PRETORIA, South Africa (AP) — Oscar Pistorius wept Tuesday as his defense lawyer read the athlete's account of how he shot his girlfriend to death on Valentine's Day, claiming he had mistaken her for an intruder.


Prosecutors, however, told a packed courtroom that the double-amputee known as the Blade Runner intentionally and mercilessly shot and killed 29-year-old Reeva Steenkamp as she cowered inside a locked bathroom.


Pistorius told the Pretoria Magistrate's Court at a bail hearing he felt vulnerable in the presence of an intruder inside the bathroom because he did not have his prosthetic legs on, and fired into the bathroom door.


The Valentine's Day shooting in Pistorius' home in Pretoria shocked South Africans and many around the world who idolized him for overcoming adversity to become a sports champion, competing in the London Olympics last year in track besides being a Paralympian. Steenkamp was a model and law graduate who made her debut on a South African reality TV program that was broadcast on Saturday, two days after her death.


In a major point of contention emerged even during Tuesday bail hearing, prosecutor Gerrie Nel said Pistorius took the time to put on his prostheses, walked seven meters (yards) from the bed to the enclosed toilet inside his bathroom and only then opened fire. Three of the bullets hit Steenkamp of the four that were fired into the door, Nel said.


Pistorius said in his sworn statement that after opening fire, he realized that Steenkamp was not in his bed.


"It filled me with horror and fear," Pistorius said. The 26-year-old Olympian said he put on his prosthetic legs and tried to kick down the door before finally bashing it in with a cricket bat. Inside, he said he found Steenkamp, slumped over. He said he lifted her bloodied body into his arms and tried to carry her downstairs to seek medical help.


But by then, it was too late.


"She died in my arms," the athlete said.


Nel charged Pistorius with premeditated murder and said the athlete opened fire after the couple engaged in a shouting match and she fled to the bathroom.


"She couldn't go anywhere. You can run nowhere," Nel said. "It must have been horrific."


A conviction of premeditated murder carries a mandatory sentence of life in jail.


Chief Magistrate Desmond Nair ruled that Pistorius must face the harshest bail requirements available in South African law. That means Pistorius' lawyers must offer "exceptional" reasons for the athlete to be free before trial, besides simply giving up his two South African passports and posting a cash bond.

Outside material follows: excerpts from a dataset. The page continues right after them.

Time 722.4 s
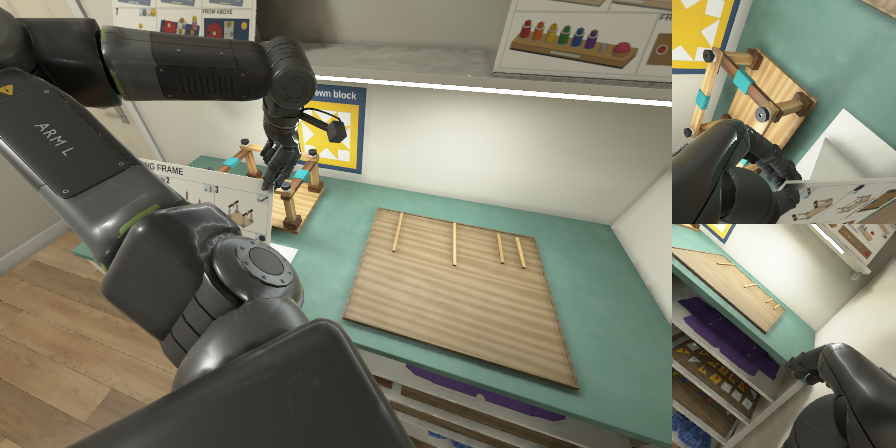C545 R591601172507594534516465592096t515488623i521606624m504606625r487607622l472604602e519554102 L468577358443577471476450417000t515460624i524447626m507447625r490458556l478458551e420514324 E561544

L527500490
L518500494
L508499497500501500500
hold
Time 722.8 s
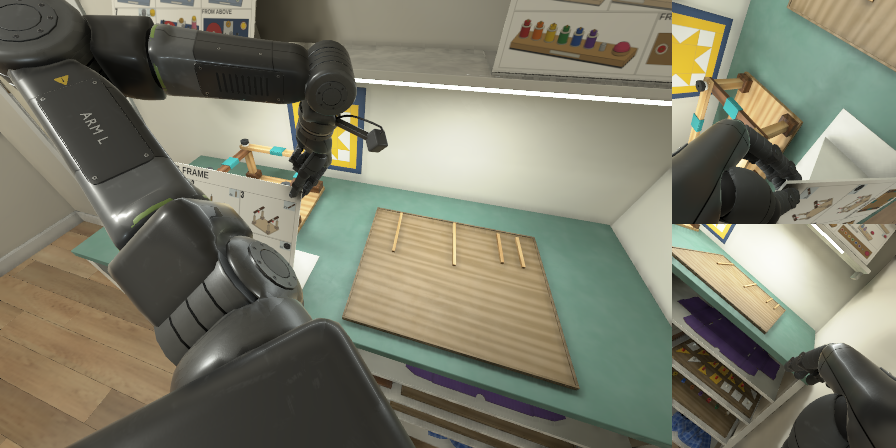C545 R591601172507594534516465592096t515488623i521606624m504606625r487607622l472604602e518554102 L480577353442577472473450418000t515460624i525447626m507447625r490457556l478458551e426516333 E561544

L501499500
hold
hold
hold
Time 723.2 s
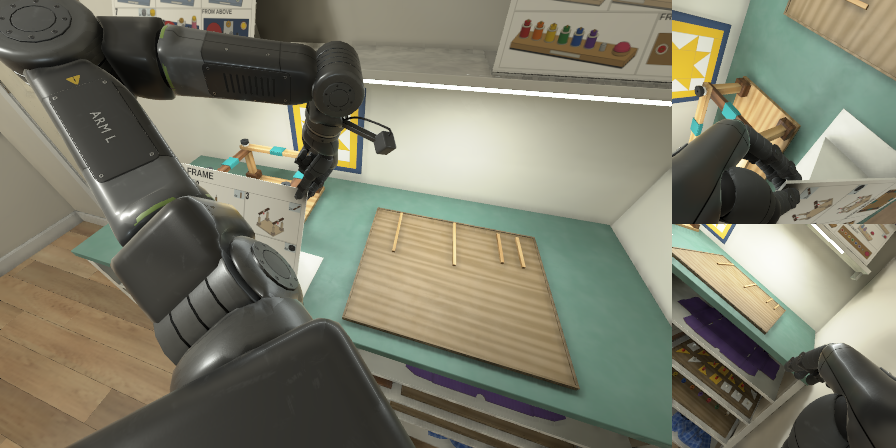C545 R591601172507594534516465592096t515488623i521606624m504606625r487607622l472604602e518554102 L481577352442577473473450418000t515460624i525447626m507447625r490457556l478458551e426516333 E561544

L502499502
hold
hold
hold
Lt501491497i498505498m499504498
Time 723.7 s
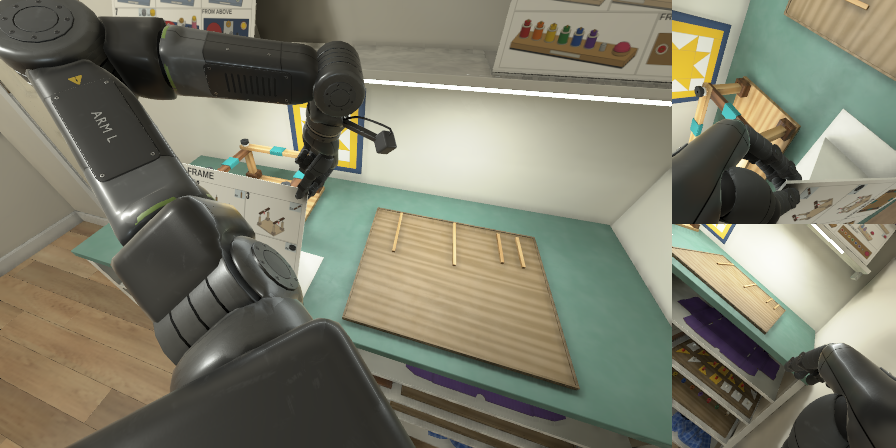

Pistorius sobbed softly as his lawyer, Barry Roux, insisted the shooting was an accident and that there was no evidence to substantiate a murder charge.


"We submit it is not even murder," he said. "There is no concession this is a murder."


Pistorius' emotional outbursts again played a part in how the hearing progessed, as it did during an initial hearing Friday. At one point, Nair stopped the hearing after Pistorius wept as Roux read a portion of the athlete's statement describing how Steenkamp bought him a Valentine's Day present, but wouldn't let him open it the night before.


"Maintain your composure," the magistrate said. "You need to apply your mind here."


Pistorius' voice quivered when he answered: "Yes, my lordship."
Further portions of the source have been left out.